Sharing a common library and tools

The async tree pattern is simple enough that you can readily apply it to any project without having to accept a dependency on anyone else’s code. That independence can be a strength, and depending on your constraints, may be appropriate for your projects.

But it’s also true that everything shown in this tutorial is general-purpose in nature, and could find ready application in many contexts. That is one objective of the Web Origami project: to provide solid implementations of these general-purpose building blocks.

You don’t have to use any of these Web Origami pieces to take advantage of the async tree pattern in your work — but it’s likely they address things you’d want to do, and so can make your work easier.

async-tree library

The Web Origami async-tree library contains implementations of the base classes illustrated in this tutorial:

  • ObjectTree creates an async tree backed by an in-memory JavaScript object.
  • FileTree creates an async tree backed by a file system folder tree.
  • FunctionTree creates an async tree backed by a function and a domain.

These async-tree library implementations are somewhat more full-featured that the simplified versions presented in this tutorial.

The library also contains general-purpose versions of some of the tree operations in this tutorial:

  • map handles the general case of mapping a tree with keys of one type (.md for markdown files, say) to another (.html for HTML files).
  • merge merges multiple trees.
  • Tree is a collection of helper functions, including a plain function like the one discussed in this tutorial. It resolves any async tree to a plain JavaScript object.

Command-line tool

This tutorial demonstrated a simple json tool that dumps a tree’s contents to the console. The Web Origami project expands this idea with its ori command-line interface.
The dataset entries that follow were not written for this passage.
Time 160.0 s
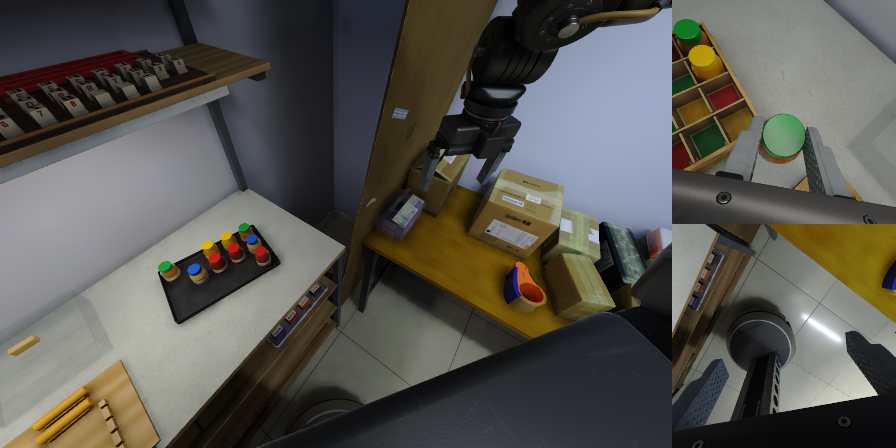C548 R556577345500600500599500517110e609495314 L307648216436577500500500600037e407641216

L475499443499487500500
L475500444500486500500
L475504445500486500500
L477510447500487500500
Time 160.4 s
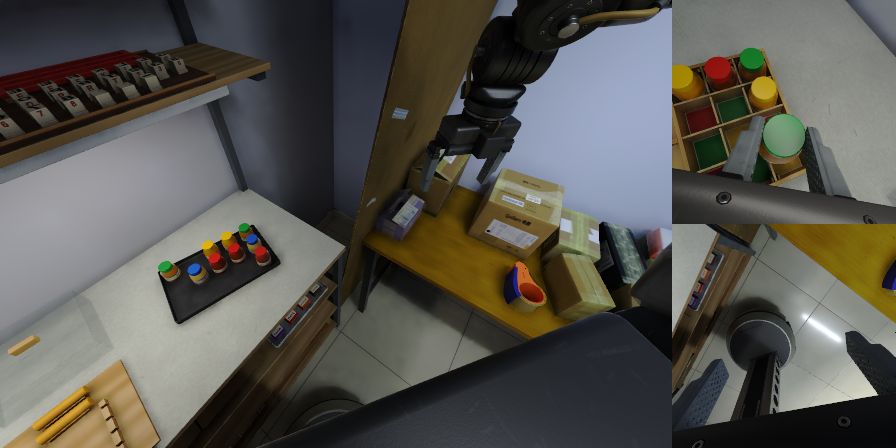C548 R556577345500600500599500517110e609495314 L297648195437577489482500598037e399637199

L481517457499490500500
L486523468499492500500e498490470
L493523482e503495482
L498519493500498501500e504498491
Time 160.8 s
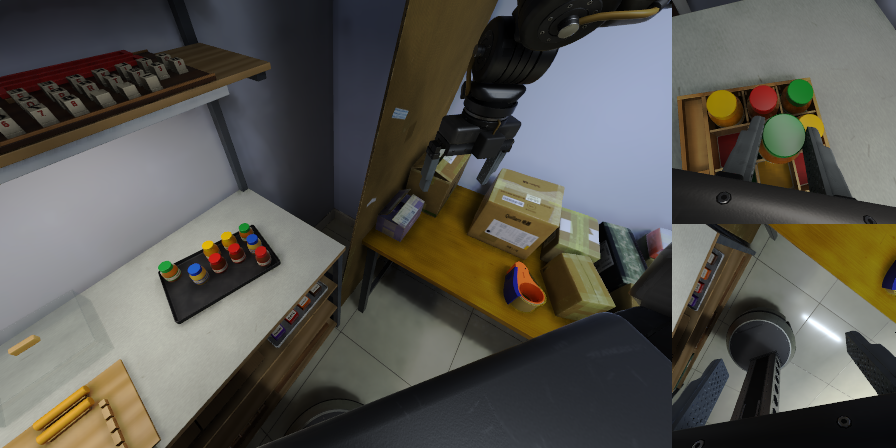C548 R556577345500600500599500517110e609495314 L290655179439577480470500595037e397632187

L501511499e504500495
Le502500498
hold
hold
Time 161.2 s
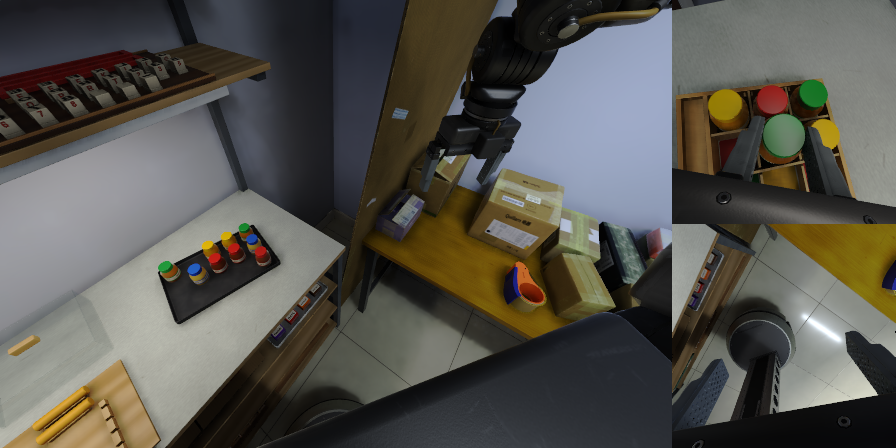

By default, ori displays a tree in YAML format, but can also display a tree as JSON, a table, or a diagram in SVG format. The built-in @svg command is used to generate all the tree diagrams in this tutorial.

ori includes richer implementations of all the general-purpose tools shown in this tutorial:

  • @serve command. ori’s server has more features, but the basic concept remains the same: the server translates an HTTP/HTTPS request into the traversal of an async tree. ori also includes an Express middleware version that does the same thing.
  • @setDeep command like the one in this tutorial. ori also includes a related @copy command that adds command-line progress feedback. This can be used as the basis for a build process like the one shown in this tutorial.
  • @mdHtml command that transforms markdown text to the corresponding HTML.
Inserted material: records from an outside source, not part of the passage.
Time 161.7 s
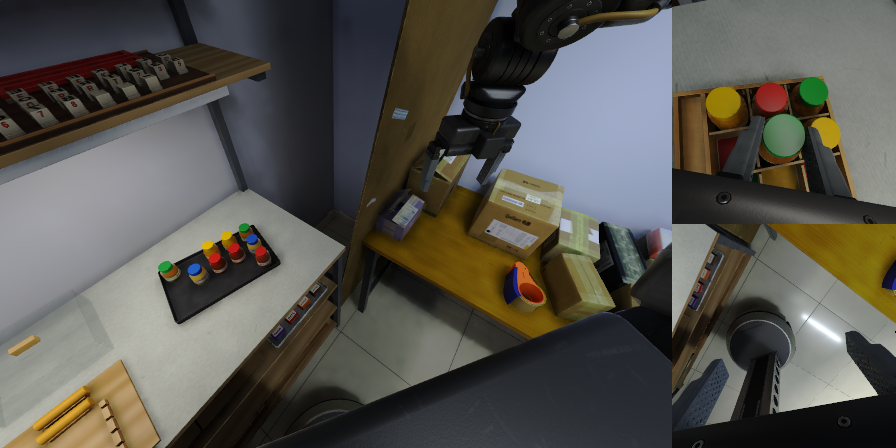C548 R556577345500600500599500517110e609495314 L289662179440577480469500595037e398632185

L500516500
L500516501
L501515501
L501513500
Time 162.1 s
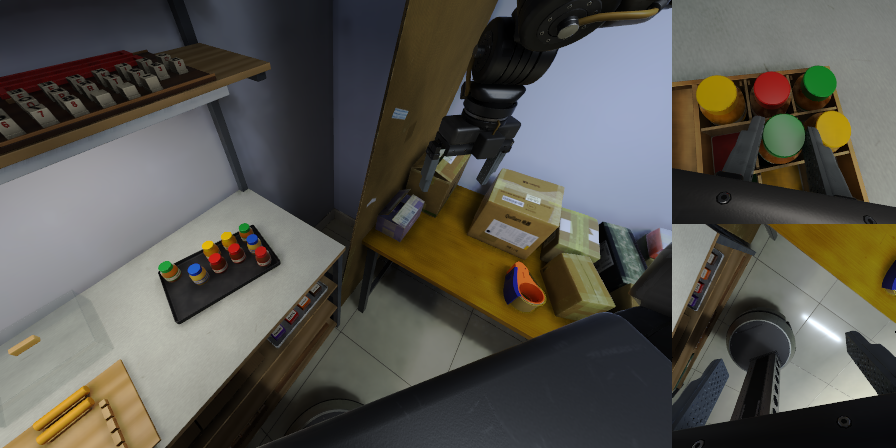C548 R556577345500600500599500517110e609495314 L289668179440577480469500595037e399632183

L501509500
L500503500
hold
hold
In addition to these commands, ori includes a number of other general-purpose commands for working with async trees.

Pick a representation that works, change it later if necessary

The async tree pattern in general, and the Web Origami async-tree library in particular, make it fairly easy to start on a development problem. You can pick a data representation that’s good enough to get started, knowing that you have the flexibility to change that representation later.

When working with async trees, it’s often useful to deliberately start with a simplified tree and change it later. For example:

  • You might write a quick function-based tree that generates a handful of sample objects your initial code can operate on.
  • As your code begins to function, you may need to provide a wider range of sample input than a function can easily express. At that point, you could swap in an object-based tree of sample data.
  • As your project continues to mature, you may need to incorporate data at larger scales, swapping in a tree of sample files.
  • Eventually, when your code is working against your sample data, you might swap in another tree that obtains the data from some official data source like a database or other network resource. You might retain any of the earlier function, object, or files-based trees for testing purposes.
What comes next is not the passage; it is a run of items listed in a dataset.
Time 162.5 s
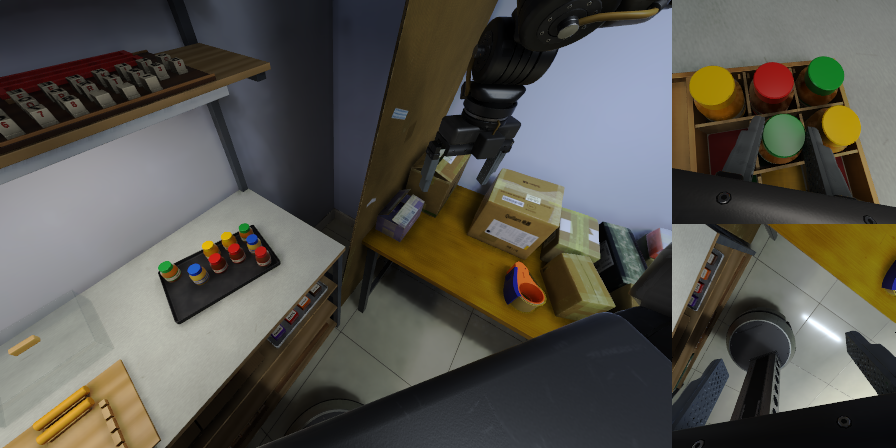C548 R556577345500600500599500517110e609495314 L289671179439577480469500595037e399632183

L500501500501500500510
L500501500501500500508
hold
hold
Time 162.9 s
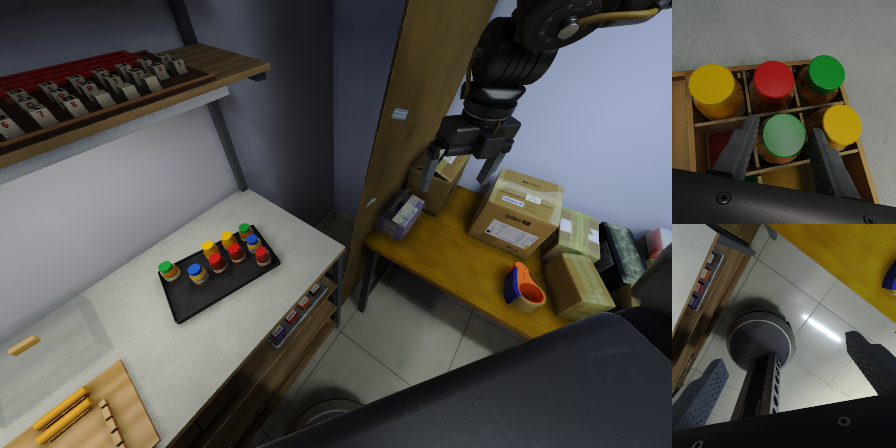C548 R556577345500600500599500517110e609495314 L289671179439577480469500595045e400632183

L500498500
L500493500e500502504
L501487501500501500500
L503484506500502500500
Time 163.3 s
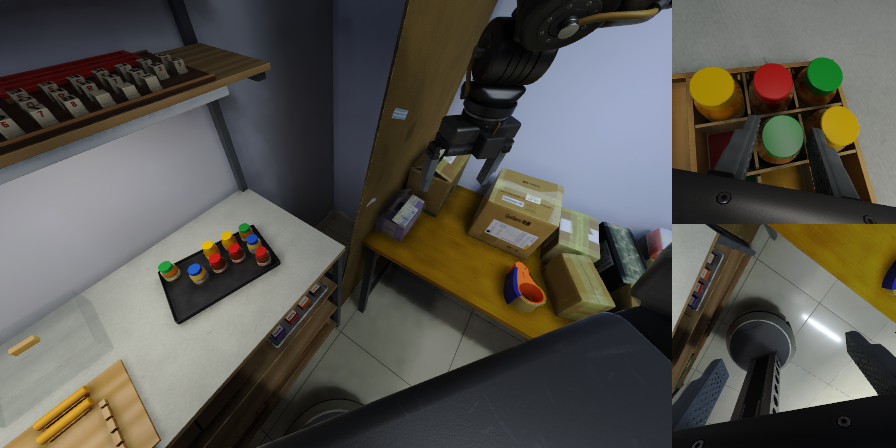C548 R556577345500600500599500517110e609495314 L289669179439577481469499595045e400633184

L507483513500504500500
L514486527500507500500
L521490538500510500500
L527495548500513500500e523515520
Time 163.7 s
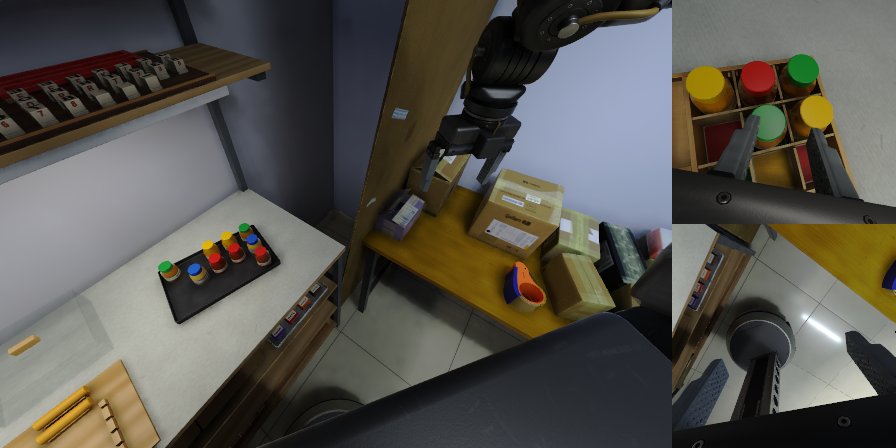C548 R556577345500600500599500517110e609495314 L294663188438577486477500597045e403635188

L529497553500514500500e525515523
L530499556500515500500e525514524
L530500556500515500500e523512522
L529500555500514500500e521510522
Focus on your domain-specific problems

This tutorial set out to tackle a simple problem: converting a tree of markdown content into a corresponding tree of HTML content. If you were to solve the same problem using the Web Origami async-tree library and the ori tool, you would have to very little code.

Most of the code we’ve looked at here would be subsumed by the corresponding classes in the async-tree library and commands provided by the ori tool. The only code you would have to write would be to address the specifics of the particular development task covered in this tutorial:

  • the specific definition of a collection of markdown content from an object, folder tree, or function (or a combination of all three)
  • the specific transformation of values identified with keys ending in .md to keys ending in .html

Those things can be accomplished in very little JavaScript code. (Using the even higher-level Origami language, you can solve the entire problem even less code.)

The general lesson of working with async trees is that many common development tasks can be viewed as the definition or transformation of trees. Viewed at the proper level of abstraction, most of those tasks are, in fact, general problems that can be solved with shared code. Using such shared code lets you focus most of your time on solving the problems that are unique to your chosen domain.

This concludes the async tree pattern tutorial.